Gloria y clemencia para el lumpen

VILLONADA: BALADA DEL PATÍBULO

O la canción del sexto compañero

ESCENA: “En ce bourdel où tenons nostre estat”.
Se recordará que había seis de nosotros con el Maestro Villon:  cuando este 
esperaba ser colgado de inmediato, escribió una balada que conocéis:
Frères humains qui après nous vivez”.

Brindemos por el árbol de la horca! 
¡François y Margot, y tú y yo, 
bebamos por los alegres, compañeros
que nos decían “Hasta luego” camino de la horca!

Pedro el Gordo, con un garfio como mano izquierda, 
Tomás Ladrón, el “Desorejado”,
Tibaldo y aquella armera
que dio su primera mancha a este puñal
hiriendo al de Guisa que estuvo contento
de hacerlo colega de la “Haulte Noblesse”
y la hizo salir de mala manera,
como un tonto que se burla del desdén de su ama.
 
¡Brindemos por el árbol de la horca! 
François y Margot, y tú y yo,
bebamos por Marianne Ydole,
que el infierno no la abrase cruelmente.

Brindemos por ese par de lúbricos ladrones, 
negra es la brea sobre su traje de bodas,
sus labios se sumieron con las caricias del viento 
como suelen hacerlo cuando sentimos la tensión 
del amor que amó con el desdén del infierno,
y siente los dientes tras la presión de los labios 
contra los nuestros con angustia en el alma
que a través del dolor lucha con la nuestra.
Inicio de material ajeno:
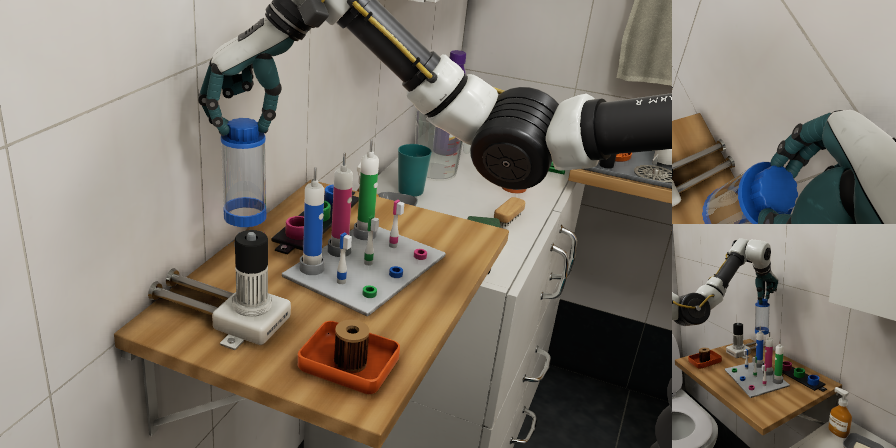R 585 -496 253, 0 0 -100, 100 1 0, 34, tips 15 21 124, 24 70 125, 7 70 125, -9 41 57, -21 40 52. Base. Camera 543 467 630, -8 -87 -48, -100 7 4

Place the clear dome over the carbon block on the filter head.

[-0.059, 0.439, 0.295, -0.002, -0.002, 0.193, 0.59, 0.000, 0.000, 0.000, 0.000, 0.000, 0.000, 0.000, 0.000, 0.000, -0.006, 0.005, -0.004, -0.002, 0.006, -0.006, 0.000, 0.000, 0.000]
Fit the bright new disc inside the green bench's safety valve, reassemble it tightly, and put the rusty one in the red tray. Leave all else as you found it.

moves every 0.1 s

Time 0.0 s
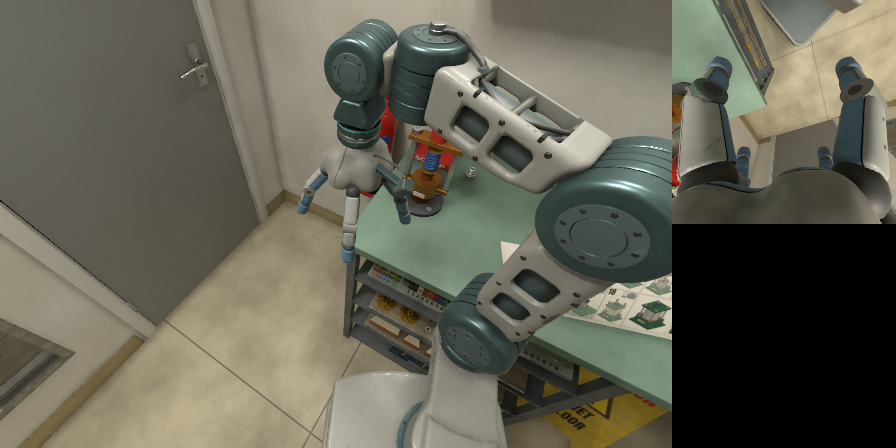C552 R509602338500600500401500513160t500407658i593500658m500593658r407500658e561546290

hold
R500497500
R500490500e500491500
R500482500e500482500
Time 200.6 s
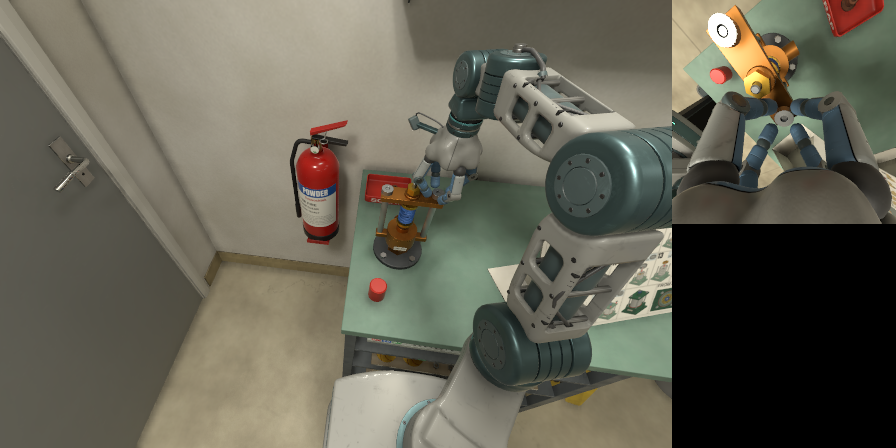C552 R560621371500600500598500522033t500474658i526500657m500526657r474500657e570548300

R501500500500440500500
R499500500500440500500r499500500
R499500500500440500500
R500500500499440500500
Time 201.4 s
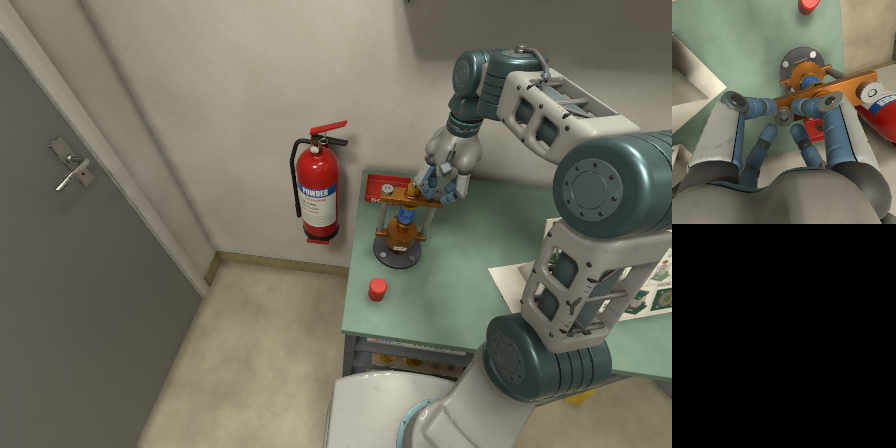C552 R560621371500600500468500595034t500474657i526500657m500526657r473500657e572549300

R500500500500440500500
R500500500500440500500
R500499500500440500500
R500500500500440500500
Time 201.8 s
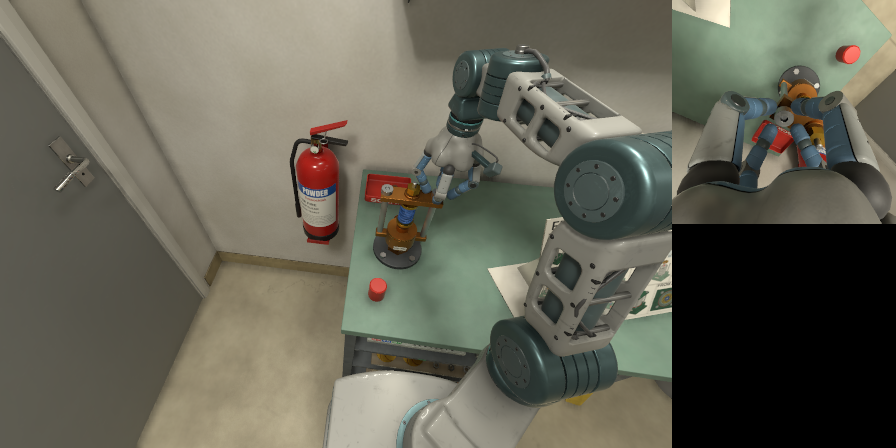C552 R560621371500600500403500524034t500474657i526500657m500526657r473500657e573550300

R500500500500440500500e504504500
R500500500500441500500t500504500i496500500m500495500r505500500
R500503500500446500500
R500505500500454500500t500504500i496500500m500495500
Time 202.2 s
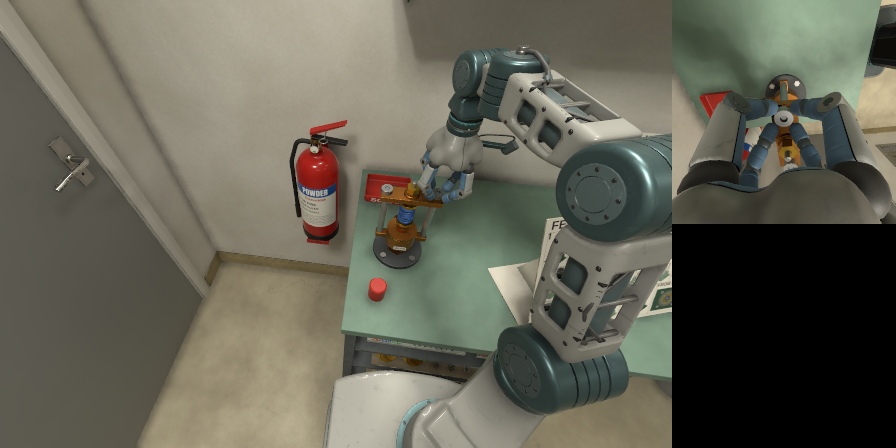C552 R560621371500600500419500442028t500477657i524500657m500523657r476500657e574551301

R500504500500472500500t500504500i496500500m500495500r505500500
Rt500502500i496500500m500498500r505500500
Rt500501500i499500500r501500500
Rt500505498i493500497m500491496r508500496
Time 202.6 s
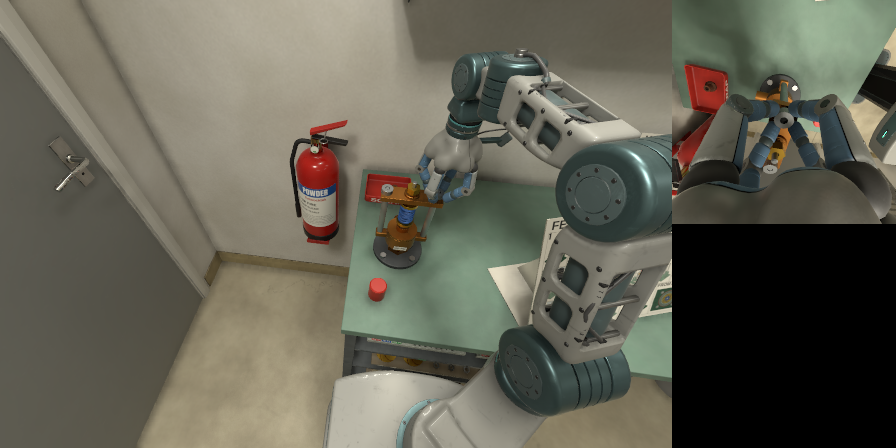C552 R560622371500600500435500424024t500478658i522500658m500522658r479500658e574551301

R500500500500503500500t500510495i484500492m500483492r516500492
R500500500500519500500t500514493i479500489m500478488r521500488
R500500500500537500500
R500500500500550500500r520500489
¡Brindemos por el árbol de la horca!
François y Margot, y tú y yo,
por Jehan y Raoul de Vallerie
cuyos esqueletos reciben como pago los vientos de la noche.

Maturin, Guillaume, Jacques d'Allmain, 
Culdou sin un abrigo con el que bendecir 
una porción mezquina de su desnudez
que la ermita de San Huberto 
a su regreso saqueó; 
¡ay!, el árbol pelado enviudó de nuevo
por Michault le Borgne que pudo confesar
“en fe y verdad” a una traidora,
“¿a cuál de sus hermanos había asesinado?”

¡Brindemos por el árbol de la horca! 
François y Margot, y tú y yo:

¿Amará menos Dios a los que amamos
y habrá de herirlos siempre en su flaqueza?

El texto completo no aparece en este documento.